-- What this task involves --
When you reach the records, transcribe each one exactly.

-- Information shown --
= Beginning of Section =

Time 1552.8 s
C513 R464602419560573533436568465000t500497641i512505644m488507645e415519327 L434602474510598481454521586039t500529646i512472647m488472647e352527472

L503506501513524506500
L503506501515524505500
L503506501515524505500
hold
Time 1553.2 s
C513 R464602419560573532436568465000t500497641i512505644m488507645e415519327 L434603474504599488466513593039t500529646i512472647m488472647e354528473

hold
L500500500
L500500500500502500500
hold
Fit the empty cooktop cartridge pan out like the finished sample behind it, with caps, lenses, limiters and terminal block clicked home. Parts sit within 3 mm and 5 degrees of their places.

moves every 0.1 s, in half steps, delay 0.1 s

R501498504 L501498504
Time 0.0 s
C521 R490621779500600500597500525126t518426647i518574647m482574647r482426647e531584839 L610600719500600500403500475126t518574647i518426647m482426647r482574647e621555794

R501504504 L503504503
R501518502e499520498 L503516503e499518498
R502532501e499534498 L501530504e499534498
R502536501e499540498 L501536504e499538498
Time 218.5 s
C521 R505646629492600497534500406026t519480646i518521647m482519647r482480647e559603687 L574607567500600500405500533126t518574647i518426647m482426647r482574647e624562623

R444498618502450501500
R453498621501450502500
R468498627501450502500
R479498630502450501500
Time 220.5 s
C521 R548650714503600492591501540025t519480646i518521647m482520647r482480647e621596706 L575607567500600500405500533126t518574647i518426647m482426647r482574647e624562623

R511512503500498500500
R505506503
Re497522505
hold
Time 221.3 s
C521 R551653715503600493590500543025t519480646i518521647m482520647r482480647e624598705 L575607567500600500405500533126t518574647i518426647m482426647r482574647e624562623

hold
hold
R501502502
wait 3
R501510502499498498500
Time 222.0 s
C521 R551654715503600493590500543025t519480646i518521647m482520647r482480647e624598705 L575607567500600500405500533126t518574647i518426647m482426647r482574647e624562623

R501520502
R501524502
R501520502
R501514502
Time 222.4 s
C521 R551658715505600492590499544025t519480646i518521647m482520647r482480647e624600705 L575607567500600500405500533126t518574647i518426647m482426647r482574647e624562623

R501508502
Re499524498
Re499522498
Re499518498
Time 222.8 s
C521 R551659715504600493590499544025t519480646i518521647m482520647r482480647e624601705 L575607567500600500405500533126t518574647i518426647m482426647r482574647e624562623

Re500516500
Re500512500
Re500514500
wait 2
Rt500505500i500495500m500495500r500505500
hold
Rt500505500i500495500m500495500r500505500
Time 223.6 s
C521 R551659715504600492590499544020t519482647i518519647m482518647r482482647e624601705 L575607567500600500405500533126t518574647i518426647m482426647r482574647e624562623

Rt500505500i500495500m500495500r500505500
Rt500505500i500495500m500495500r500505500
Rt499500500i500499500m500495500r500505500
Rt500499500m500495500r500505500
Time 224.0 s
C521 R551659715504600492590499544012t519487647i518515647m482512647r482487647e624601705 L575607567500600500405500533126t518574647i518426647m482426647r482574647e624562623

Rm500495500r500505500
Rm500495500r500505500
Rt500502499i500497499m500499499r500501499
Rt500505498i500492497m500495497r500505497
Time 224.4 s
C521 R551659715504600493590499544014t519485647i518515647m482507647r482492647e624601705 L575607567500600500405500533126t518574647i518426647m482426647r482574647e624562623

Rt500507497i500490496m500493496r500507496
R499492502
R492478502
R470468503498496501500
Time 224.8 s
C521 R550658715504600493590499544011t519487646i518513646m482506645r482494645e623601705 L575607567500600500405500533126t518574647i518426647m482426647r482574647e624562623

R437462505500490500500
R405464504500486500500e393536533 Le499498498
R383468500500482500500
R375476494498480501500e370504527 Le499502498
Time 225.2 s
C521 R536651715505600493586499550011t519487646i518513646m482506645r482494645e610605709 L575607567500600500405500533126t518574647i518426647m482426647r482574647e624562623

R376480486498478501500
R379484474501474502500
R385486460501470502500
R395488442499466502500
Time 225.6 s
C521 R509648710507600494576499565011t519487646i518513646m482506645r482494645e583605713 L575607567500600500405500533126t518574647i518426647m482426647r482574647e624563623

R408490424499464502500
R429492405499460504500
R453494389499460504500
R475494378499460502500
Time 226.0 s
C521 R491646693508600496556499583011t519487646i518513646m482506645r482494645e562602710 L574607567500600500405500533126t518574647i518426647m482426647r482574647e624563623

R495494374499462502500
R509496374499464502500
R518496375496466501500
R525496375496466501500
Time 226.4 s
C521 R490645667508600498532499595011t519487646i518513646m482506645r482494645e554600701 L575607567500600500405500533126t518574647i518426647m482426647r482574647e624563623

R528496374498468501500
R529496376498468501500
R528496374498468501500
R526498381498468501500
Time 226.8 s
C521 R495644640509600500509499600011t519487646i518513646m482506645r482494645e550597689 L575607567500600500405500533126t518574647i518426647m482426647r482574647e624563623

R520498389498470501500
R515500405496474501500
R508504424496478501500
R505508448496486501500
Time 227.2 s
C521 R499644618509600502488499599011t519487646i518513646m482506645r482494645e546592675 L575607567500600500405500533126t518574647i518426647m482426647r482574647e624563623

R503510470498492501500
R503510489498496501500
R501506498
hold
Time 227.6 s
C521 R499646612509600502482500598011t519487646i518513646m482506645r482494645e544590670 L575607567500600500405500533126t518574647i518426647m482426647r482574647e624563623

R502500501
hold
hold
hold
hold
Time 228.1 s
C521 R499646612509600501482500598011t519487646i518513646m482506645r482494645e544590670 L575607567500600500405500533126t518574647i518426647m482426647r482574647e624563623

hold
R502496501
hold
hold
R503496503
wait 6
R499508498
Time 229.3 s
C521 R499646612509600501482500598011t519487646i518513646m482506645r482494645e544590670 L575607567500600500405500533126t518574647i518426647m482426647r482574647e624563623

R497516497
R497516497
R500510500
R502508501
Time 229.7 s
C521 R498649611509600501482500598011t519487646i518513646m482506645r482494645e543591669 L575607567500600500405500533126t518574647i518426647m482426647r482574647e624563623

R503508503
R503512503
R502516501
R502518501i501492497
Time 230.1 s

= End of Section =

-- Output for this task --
Time 1552.8 s
C513 R464602419560573533436568465000t500497641i512505644m488507645e415519327 L434602474510598481454521586039t500529646i512472647m488472647e352527472

L503506501513524506500
L503506501515524505500
L503506501515524505500
hold
Time 1553.2 s
C513 R464602419560573532436568465000t500497641i512505644m488507645e415519327 L434603474504599488466513593039t500529646i512472647m488472647e354528473

hold
L500500500
L500500500500502500500
hold
Fit the empty cooktop cartridge pan out like the finished sample behind it, with caps, lenses, limiters and terminal block clicked home. Parts sit within 3 mm and 5 degrees of their places.

moves every 0.1 s, in half steps, delay 0.1 s

R501498504 L501498504
Time 0.0 s
C521 R490621779500600500597500525126t518426647i518574647m482574647r482426647e531584839 L610600719500600500403500475126t518574647i518426647m482426647r482574647e621555794

R501504504 L503504503
R501518502e499520498 L503516503e499518498
R502532501e499534498 L501530504e499534498
R502536501e499540498 L501536504e499538498
Time 218.5 s
C521 R505646629492600497534500406026t519480646i518521647m482519647r482480647e559603687 L574607567500600500405500533126t518574647i518426647m482426647r482574647e624562623

R444498618502450501500
R453498621501450502500
R468498627501450502500
R479498630502450501500
Time 220.5 s
C521 R548650714503600492591501540025t519480646i518521647m482520647r482480647e621596706 L575607567500600500405500533126t518574647i518426647m482426647r482574647e624562623

R511512503500498500500
R505506503
Re497522505
hold
Time 221.3 s
C521 R551653715503600493590500543025t519480646i518521647m482520647r482480647e624598705 L575607567500600500405500533126t518574647i518426647m482426647r482574647e624562623

hold
hold
R501502502
wait 3
R501510502499498498500
Time 222.0 s
C521 R551654715503600493590500543025t519480646i518521647m482520647r482480647e624598705 L575607567500600500405500533126t518574647i518426647m482426647r482574647e624562623

R501520502
R501524502
R501520502
R501514502
Time 222.4 s
C521 R551658715505600492590499544025t519480646i518521647m482520647r482480647e624600705 L575607567500600500405500533126t518574647i518426647m482426647r482574647e624562623

R501508502
Re499524498
Re499522498
Re499518498
Time 222.8 s
C521 R551659715504600493590499544025t519480646i518521647m482520647r482480647e624601705 L575607567500600500405500533126t518574647i518426647m482426647r482574647e624562623

Re500516500
Re500512500
Re500514500
wait 2
Rt500505500i500495500m500495500r500505500
hold
Rt500505500i500495500m500495500r500505500
Time 223.6 s
C521 R551659715504600492590499544020t519482647i518519647m482518647r482482647e624601705 L575607567500600500405500533126t518574647i518426647m482426647r482574647e624562623

Rt500505500i500495500m500495500r500505500
Rt500505500i500495500m500495500r500505500
Rt499500500i500499500m500495500r500505500
Rt500499500m500495500r500505500
Time 224.0 s
C521 R551659715504600492590499544012t519487647i518515647m482512647r482487647e624601705 L575607567500600500405500533126t518574647i518426647m482426647r482574647e624562623

Rm500495500r500505500
Rm500495500r500505500
Rt500502499i500497499m500499499r500501499
Rt500505498i500492497m500495497r500505497
Time 224.4 s
C521 R551659715504600493590499544014t519485647i518515647m482507647r482492647e624601705 L575607567500600500405500533126t518574647i518426647m482426647r482574647e624562623

Rt500507497i500490496m500493496r500507496
R499492502
R492478502
R470468503498496501500
Time 224.8 s
C521 R550658715504600493590499544011t519487646i518513646m482506645r482494645e623601705 L575607567500600500405500533126t518574647i518426647m482426647r482574647e624562623

R437462505500490500500
R405464504500486500500e393536533 Le499498498
R383468500500482500500
R375476494498480501500e370504527 Le499502498
Time 225.2 s
C521 R536651715505600493586499550011t519487646i518513646m482506645r482494645e610605709 L575607567500600500405500533126t518574647i518426647m482426647r482574647e624562623

R376480486498478501500
R379484474501474502500
R385486460501470502500
R395488442499466502500
Time 225.6 s
C521 R509648710507600494576499565011t519487646i518513646m482506645r482494645e583605713 L575607567500600500405500533126t518574647i518426647m482426647r482574647e624563623

R408490424499464502500
R429492405499460504500
R453494389499460504500
R475494378499460502500
Time 226.0 s
C521 R491646693508600496556499583011t519487646i518513646m482506645r482494645e562602710 L574607567500600500405500533126t518574647i518426647m482426647r482574647e624563623

R495494374499462502500
R509496374499464502500
R518496375496466501500
R525496375496466501500
Time 226.4 s
C521 R490645667508600498532499595011t519487646i518513646m482506645r482494645e554600701 L575607567500600500405500533126t518574647i518426647m482426647r482574647e624563623

R528496374498468501500
R529496376498468501500
R528496374498468501500
R526498381498468501500
Time 226.8 s
C521 R495644640509600500509499600011t519487646i518513646m482506645r482494645e550597689 L575607567500600500405500533126t518574647i518426647m482426647r482574647e624563623

R520498389498470501500
R515500405496474501500
R508504424496478501500
R505508448496486501500
Time 227.2 s
C521 R499644618509600502488499599011t519487646i518513646m482506645r482494645e546592675 L575607567500600500405500533126t518574647i518426647m482426647r482574647e624563623

R503510470498492501500
R503510489498496501500
R501506498
hold
Time 227.6 s
C521 R499646612509600502482500598011t519487646i518513646m482506645r482494645e544590670 L575607567500600500405500533126t518574647i518426647m482426647r482574647e624563623

R502500501
hold
hold
hold
hold
Time 228.1 s
C521 R499646612509600501482500598011t519487646i518513646m482506645r482494645e544590670 L575607567500600500405500533126t518574647i518426647m482426647r482574647e624563623

hold
R502496501
hold
hold
R503496503
wait 6
R499508498
Time 229.3 s
C521 R499646612509600501482500598011t519487646i518513646m482506645r482494645e544590670 L575607567500600500405500533126t518574647i518426647m482426647r482574647e624563623

R497516497
R497516497
R500510500
R502508501
Time 229.7 s
C521 R498649611509600501482500598011t519487646i518513646m482506645r482494645e543591669 L575607567500600500405500533126t518574647i518426647m482426647r482574647e624563623

R503508503
R503512503
R502516501
R502518501i501492497
Time 230.1 s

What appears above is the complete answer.